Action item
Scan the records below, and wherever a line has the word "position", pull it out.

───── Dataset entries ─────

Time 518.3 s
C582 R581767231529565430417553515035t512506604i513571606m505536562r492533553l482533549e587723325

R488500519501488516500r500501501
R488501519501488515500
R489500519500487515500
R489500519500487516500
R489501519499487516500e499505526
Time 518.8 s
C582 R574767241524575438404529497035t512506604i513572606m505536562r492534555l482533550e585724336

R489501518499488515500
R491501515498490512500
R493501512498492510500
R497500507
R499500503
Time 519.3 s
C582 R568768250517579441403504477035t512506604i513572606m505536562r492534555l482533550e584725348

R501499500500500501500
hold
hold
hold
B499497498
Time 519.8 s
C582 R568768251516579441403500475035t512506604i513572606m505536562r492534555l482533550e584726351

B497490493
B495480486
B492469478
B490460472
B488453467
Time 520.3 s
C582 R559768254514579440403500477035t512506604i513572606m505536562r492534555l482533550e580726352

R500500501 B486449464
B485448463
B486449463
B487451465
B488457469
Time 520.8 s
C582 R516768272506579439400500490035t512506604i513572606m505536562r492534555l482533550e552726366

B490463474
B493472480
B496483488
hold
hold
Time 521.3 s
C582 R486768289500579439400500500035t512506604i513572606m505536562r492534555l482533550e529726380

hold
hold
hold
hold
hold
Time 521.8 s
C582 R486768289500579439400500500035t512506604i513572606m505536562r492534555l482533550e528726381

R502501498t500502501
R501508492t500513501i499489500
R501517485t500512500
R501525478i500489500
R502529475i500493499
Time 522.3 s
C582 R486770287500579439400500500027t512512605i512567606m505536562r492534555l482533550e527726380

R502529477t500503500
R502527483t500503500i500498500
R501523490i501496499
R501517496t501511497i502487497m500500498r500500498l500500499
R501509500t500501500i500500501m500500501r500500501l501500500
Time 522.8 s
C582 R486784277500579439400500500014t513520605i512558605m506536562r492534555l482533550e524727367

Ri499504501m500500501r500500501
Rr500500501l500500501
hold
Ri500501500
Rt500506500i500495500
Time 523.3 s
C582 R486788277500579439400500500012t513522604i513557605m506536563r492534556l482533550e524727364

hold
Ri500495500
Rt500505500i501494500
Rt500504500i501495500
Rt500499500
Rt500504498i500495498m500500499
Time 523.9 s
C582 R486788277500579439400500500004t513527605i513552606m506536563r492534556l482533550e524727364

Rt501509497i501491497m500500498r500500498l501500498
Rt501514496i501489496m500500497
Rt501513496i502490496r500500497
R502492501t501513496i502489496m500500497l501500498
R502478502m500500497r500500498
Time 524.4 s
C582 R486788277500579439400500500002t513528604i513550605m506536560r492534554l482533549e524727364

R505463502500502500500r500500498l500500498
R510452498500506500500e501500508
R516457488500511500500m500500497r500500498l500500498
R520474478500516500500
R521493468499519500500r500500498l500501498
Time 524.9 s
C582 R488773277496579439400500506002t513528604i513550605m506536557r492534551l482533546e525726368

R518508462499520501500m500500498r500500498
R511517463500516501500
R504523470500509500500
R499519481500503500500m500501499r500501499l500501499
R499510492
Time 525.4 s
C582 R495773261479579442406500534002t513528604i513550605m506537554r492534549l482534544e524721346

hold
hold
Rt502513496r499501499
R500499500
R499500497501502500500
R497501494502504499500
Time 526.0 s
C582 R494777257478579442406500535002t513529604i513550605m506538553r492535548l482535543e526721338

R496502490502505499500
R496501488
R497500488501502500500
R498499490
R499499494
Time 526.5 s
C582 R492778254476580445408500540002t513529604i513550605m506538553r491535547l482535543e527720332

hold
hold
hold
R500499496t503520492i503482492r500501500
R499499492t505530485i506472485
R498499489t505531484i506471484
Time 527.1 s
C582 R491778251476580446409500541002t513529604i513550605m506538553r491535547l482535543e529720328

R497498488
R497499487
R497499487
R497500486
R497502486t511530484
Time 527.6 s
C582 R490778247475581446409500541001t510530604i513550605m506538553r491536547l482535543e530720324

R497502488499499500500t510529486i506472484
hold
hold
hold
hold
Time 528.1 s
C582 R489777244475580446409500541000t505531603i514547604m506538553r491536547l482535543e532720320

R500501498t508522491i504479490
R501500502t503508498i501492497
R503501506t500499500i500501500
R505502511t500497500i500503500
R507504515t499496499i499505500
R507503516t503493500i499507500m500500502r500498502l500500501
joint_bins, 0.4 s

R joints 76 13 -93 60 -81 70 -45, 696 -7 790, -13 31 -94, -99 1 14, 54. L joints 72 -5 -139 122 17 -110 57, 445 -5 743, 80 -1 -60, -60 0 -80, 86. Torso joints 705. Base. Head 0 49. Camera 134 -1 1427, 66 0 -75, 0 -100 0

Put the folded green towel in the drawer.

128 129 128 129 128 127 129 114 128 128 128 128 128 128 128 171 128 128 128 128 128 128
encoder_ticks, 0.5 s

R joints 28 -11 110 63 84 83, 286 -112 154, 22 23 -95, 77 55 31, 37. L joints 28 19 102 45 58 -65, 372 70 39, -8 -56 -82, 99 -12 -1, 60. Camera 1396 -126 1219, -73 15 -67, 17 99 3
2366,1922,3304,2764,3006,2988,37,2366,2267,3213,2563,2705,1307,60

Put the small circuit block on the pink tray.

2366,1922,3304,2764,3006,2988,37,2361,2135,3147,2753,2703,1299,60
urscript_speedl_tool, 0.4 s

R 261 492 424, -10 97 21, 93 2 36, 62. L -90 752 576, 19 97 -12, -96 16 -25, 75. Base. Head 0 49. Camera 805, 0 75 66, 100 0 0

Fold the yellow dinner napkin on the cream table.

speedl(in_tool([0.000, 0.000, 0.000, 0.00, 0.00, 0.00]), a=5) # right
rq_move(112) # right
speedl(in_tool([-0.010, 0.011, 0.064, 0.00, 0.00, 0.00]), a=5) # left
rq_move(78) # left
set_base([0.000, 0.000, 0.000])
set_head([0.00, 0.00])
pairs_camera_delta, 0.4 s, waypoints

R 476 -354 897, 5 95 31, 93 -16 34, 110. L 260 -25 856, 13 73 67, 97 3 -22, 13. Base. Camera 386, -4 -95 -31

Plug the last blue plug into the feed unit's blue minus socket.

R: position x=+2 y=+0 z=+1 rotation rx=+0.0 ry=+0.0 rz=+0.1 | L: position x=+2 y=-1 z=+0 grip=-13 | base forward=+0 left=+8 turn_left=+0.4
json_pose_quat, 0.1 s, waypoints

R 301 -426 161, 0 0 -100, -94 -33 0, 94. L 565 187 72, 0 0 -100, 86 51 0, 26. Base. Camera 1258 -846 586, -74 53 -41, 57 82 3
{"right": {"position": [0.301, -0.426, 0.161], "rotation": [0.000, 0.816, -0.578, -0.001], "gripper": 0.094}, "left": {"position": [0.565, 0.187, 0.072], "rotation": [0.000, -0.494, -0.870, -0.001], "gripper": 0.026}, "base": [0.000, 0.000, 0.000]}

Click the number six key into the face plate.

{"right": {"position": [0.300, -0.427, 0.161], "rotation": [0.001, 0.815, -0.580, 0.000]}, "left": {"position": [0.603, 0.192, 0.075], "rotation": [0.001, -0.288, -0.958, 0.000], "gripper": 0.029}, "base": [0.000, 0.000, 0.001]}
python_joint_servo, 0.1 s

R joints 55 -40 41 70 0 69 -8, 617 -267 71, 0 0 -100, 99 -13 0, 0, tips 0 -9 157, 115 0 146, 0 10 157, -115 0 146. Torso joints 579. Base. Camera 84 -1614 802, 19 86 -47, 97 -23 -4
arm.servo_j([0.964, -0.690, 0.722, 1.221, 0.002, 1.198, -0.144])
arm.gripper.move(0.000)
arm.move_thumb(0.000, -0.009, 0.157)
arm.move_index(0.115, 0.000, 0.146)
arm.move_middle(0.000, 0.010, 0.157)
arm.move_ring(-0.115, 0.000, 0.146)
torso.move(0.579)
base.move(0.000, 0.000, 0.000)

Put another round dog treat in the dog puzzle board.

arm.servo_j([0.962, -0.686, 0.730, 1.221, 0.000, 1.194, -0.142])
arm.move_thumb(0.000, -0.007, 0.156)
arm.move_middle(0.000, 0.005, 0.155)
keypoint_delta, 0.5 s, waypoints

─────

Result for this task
R: position x=+2 y=+0 z=+1 rotation rx=+0.0 ry=+0.0 rz=+0.1 | L: position x=+2 y=-1 z=+0 grip=-13 | base forward=+0 left=+8 turn_left=+0.4
{"right": {"position": [0.301, -0.426, 0.161], "rotation": [0.000, 0.816, -0.578, -0.001], "gripper": 0.094}, "left": {"position": [0.565, 0.187, 0.072], "rotation": [0.000, -0.494, -0.870, -0.001], "gripper": 0.026}, "base": [0.000, 0.000, 0.000]}
{"right": {"position": [0.300, -0.427, 0.161], "rotation": [0.001, 0.815, -0.580, 0.000]}, "left": {"position": [0.603, 0.192, 0.075], "rotation": [0.001, -0.288, -0.958, 0.000], "gripper": 0.029}, "base": [0.000, 0.000, 0.001]}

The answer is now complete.